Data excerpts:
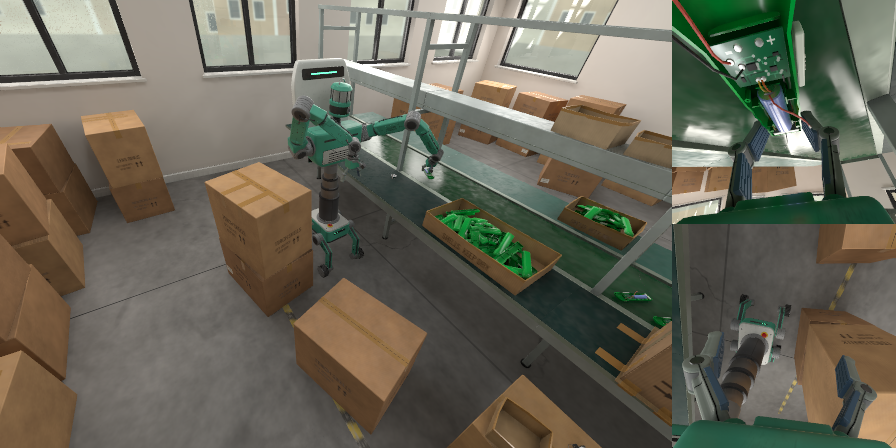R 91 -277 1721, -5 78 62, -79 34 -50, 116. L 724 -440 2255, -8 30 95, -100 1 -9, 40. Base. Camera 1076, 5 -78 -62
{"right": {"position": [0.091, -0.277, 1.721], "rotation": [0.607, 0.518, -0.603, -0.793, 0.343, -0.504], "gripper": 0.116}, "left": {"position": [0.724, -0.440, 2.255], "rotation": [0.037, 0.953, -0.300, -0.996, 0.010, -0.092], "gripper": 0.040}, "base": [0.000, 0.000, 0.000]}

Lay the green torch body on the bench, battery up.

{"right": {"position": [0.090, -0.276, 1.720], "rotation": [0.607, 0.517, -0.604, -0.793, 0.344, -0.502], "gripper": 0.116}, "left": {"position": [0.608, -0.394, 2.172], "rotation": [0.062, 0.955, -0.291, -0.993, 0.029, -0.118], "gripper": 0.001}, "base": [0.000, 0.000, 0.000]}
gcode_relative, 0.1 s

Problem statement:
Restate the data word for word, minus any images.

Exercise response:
R 91 -277 1721, -5 78 62, -79 34 -50, 116. L 724 -440 2255, -8 30 95, -100 1 -9, 40. Base. Camera 1076, 5 -78 -62
{"right": {"position": [0.091, -0.277, 1.721], "rotation": [0.607, 0.518, -0.603, -0.793, 0.343, -0.504], "gripper": 0.116}, "left": {"position": [0.724, -0.440, 2.255], "rotation": [0.037, 0.953, -0.300, -0.996, 0.010, -0.092], "gripper": 0.040}, "base": [0.000, 0.000, 0.000]}

Lay the green torch body on the bench, battery up.

{"right": {"position": [0.090, -0.276, 1.720], "rotation": [0.607, 0.517, -0.604, -0.793, 0.344, -0.502], "gripper": 0.116}, "left": {"position": [0.608, -0.394, 2.172], "rotation": [0.062, 0.955, -0.291, -0.993, 0.029, -0.118], "gripper": 0.001}, "base": [0.000, 0.000, 0.000]}
gcode_relative, 0.1 s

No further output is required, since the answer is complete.